La propuesta para despenalizar el aborto y reconocerlo como derecho a la salud en México conforme a las leyes generales del país y a criterios internacionales fue rechazada en la Primera Sala de la Suprema Corte de In-Justicia de la Nación (SCJN) por el ministro Juan Luis González Alcántara Carrancá, la ministra Norma Lucía Piña Hernández, Ana Margarita Ríos Farjat, y Alfredo Gutiérrez Ortiz Mena.

Lo que festeja la población católica del país es que niñas, adolescentes y mujeres no tengan un acceso integral a la salud, pues los estándares internacionales señalan que los derechos humanos como el de vida, salud, intimidad y a la no discriminación son violados cuando los Estados vuelven los servicios de aborto inaccesibles para las mujeres.

El derecho Internacional responsabiliza a los estados por ejercer leyes restrictivas de aborto, por las altas tasas de muerte y lesiones de mujeres que recurren a abortos clandestinos; así como por no garantizarlo cuando éste es legal. 

En la cartilla de los derechos sexuales y reproductivos de las mujeres elaborada por la CNDH, el artículo sexto, séptimo y el doceavo hablan explícitamente sobre nuestro derecho al aborto seguro y legal, un derecho violado en el país si así lo decide el sistema Iglesia-Estado. Los estados convierten los derechos en recomendaciones, por ello los discuten, en lugar de ejercerlos. 

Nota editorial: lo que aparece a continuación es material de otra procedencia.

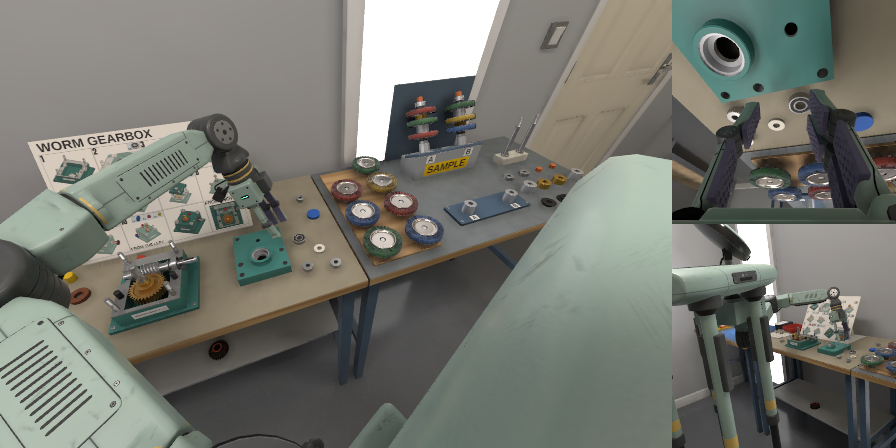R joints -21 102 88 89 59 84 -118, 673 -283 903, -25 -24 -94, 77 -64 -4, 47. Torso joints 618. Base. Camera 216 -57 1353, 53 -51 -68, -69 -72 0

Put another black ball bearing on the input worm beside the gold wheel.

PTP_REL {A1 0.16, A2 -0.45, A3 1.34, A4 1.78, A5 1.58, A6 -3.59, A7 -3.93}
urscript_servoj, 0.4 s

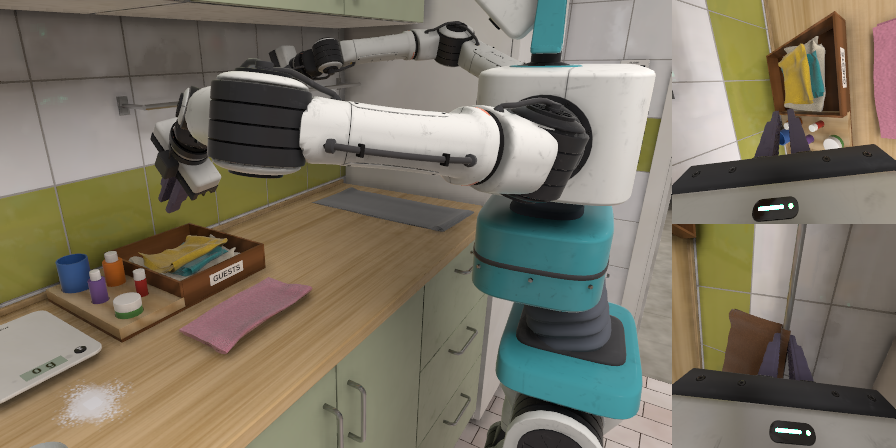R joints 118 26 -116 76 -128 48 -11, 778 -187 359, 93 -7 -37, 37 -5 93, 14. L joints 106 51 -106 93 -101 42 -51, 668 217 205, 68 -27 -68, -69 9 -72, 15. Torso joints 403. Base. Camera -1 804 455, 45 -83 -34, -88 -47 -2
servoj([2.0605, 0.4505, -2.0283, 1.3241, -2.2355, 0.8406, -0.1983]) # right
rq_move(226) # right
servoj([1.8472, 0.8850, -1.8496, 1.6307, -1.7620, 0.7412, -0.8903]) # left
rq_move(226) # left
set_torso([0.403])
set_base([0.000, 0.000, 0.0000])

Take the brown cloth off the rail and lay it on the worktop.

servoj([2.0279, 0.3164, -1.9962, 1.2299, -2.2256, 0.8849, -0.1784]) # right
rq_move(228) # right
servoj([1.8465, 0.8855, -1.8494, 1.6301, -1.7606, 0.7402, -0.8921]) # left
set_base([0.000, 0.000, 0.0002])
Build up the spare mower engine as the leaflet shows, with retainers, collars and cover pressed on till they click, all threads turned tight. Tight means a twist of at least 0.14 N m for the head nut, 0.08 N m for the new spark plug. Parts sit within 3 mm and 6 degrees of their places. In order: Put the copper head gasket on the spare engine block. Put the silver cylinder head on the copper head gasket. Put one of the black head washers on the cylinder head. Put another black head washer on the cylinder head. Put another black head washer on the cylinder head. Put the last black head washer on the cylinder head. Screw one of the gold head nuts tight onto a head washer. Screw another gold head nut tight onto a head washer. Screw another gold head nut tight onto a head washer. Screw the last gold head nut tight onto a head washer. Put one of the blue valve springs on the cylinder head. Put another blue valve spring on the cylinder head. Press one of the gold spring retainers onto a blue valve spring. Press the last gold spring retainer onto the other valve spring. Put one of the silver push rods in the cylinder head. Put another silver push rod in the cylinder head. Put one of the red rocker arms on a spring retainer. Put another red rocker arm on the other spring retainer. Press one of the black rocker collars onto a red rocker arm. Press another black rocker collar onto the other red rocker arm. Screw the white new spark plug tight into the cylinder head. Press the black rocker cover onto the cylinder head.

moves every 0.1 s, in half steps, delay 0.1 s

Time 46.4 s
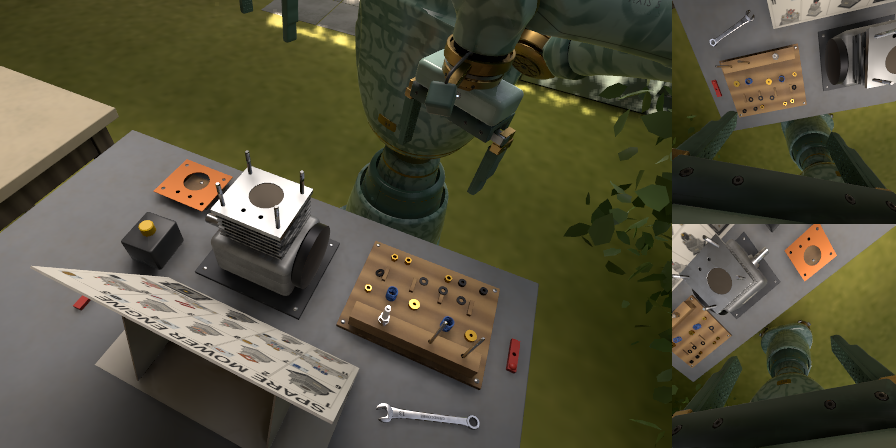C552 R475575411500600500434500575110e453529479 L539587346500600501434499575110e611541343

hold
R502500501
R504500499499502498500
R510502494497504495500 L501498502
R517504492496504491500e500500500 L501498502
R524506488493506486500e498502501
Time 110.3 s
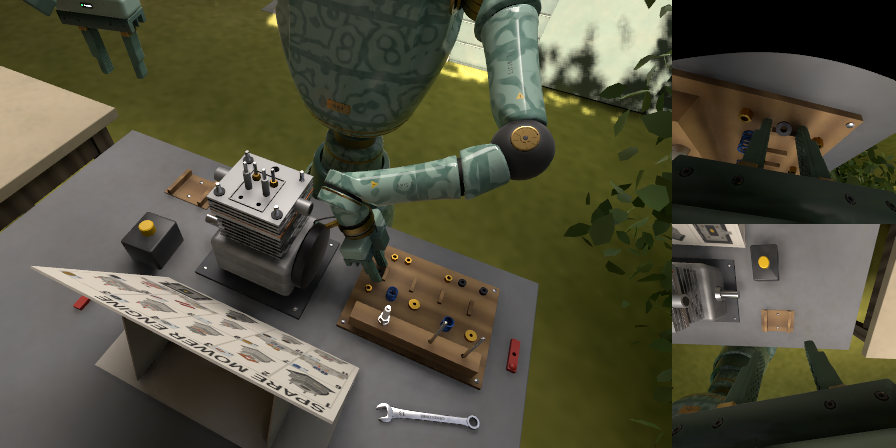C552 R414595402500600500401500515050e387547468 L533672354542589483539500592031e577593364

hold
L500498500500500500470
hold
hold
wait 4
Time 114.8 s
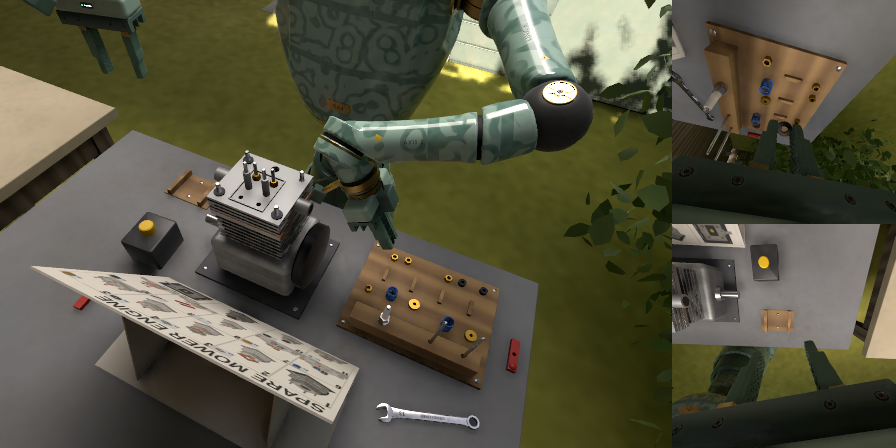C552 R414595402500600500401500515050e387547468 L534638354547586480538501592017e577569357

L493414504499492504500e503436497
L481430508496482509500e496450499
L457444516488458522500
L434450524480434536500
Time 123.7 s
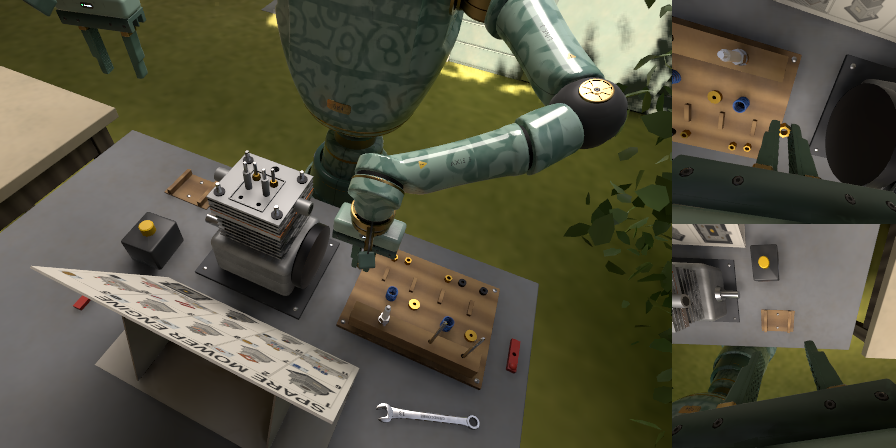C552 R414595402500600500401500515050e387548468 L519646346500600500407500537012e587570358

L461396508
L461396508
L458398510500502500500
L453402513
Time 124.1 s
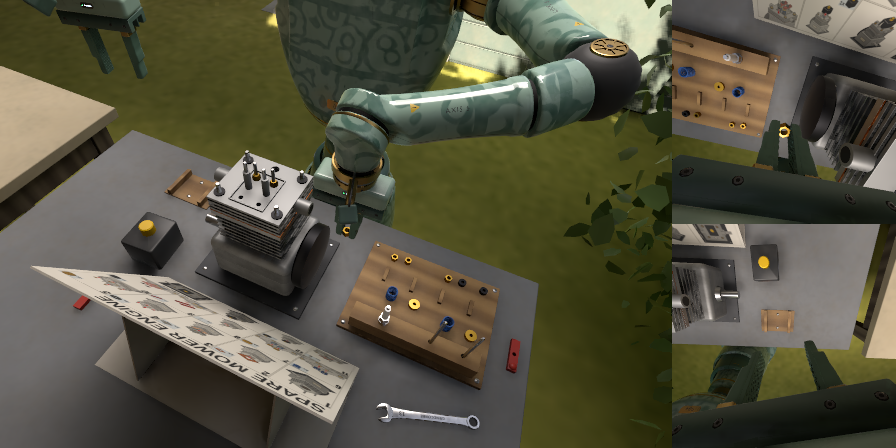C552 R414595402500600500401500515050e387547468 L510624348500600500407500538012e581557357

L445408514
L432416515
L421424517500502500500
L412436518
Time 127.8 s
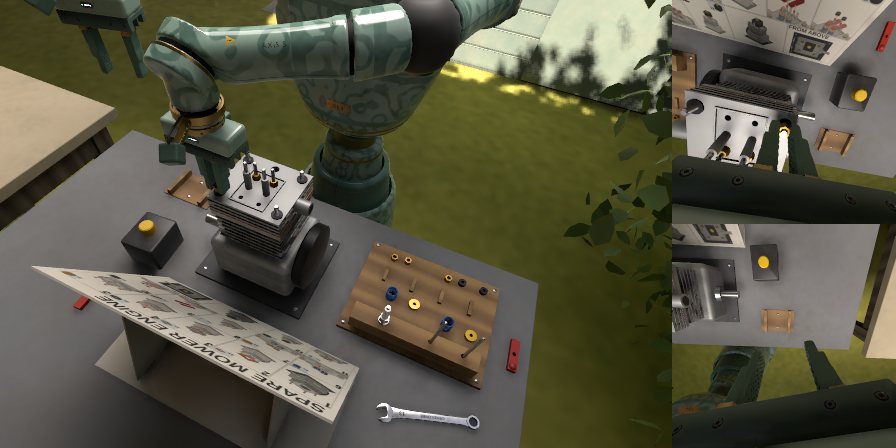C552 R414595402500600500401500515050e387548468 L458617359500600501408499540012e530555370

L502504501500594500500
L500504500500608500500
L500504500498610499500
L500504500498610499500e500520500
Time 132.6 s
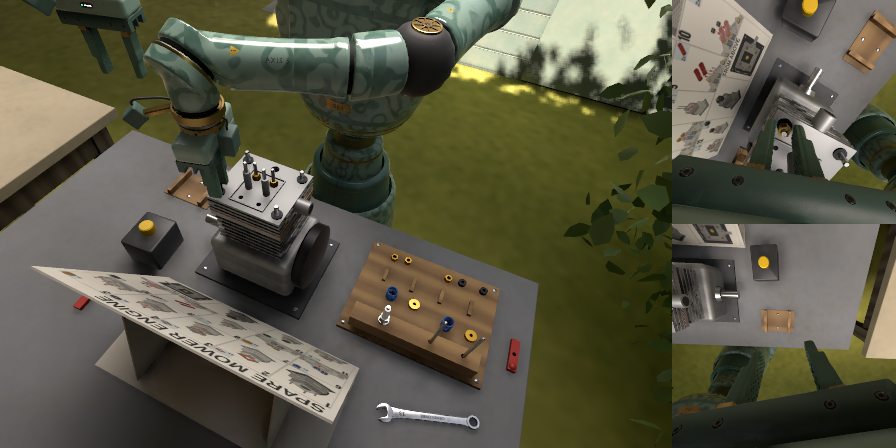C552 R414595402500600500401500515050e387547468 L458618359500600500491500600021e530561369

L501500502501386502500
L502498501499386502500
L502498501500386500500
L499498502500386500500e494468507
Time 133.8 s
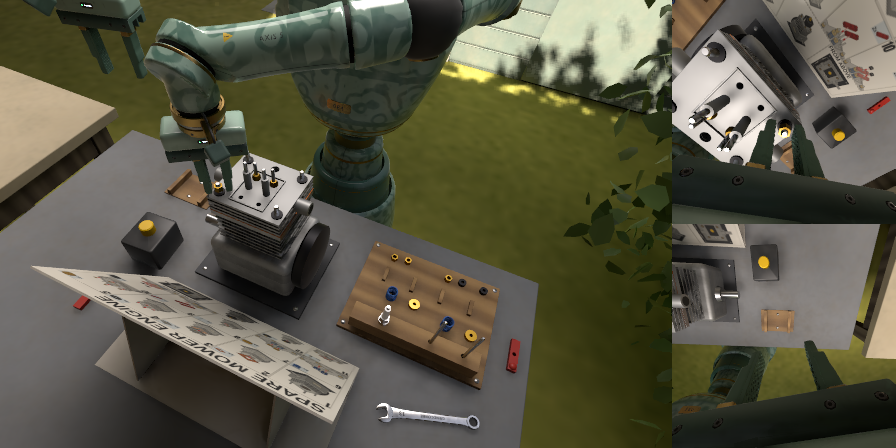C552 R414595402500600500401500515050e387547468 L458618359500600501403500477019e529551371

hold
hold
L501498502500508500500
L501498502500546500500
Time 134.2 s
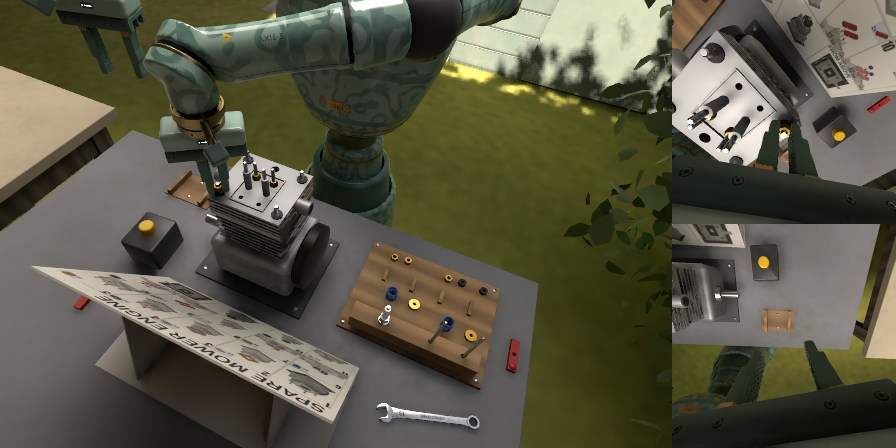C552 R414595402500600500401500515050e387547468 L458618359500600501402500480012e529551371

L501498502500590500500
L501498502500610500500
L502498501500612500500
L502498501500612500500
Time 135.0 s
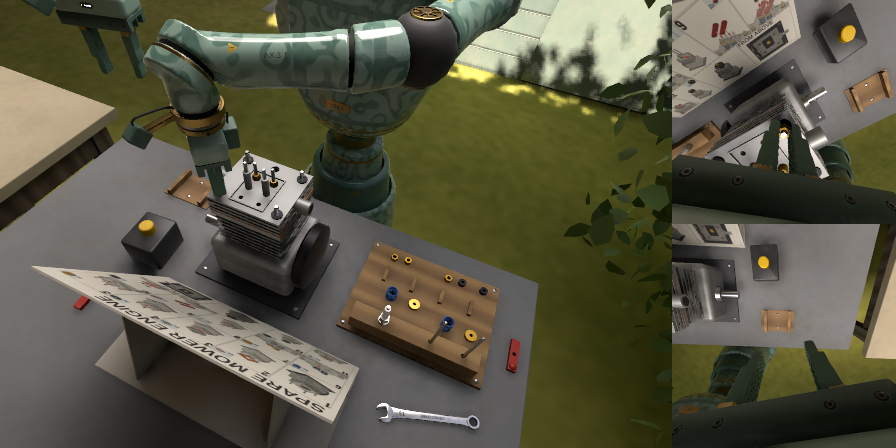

Hoy México festejó que las niñas van a continuar siendo obligadas a parir. En 2019 se registraron alrededor de 390 mil partos de niñas y adolescentes que tenían entre 9 y 19 años. Se reporta que la mayoría de las menores de 14 años fueron obligadas a parir productos de violaciones. Sus violadores eran sobre todo parientes que jamás fueron denunciados. La mayoría de los 28 bebés que nacieron al día en 2019 fueron paridos por una niña que fue violada.  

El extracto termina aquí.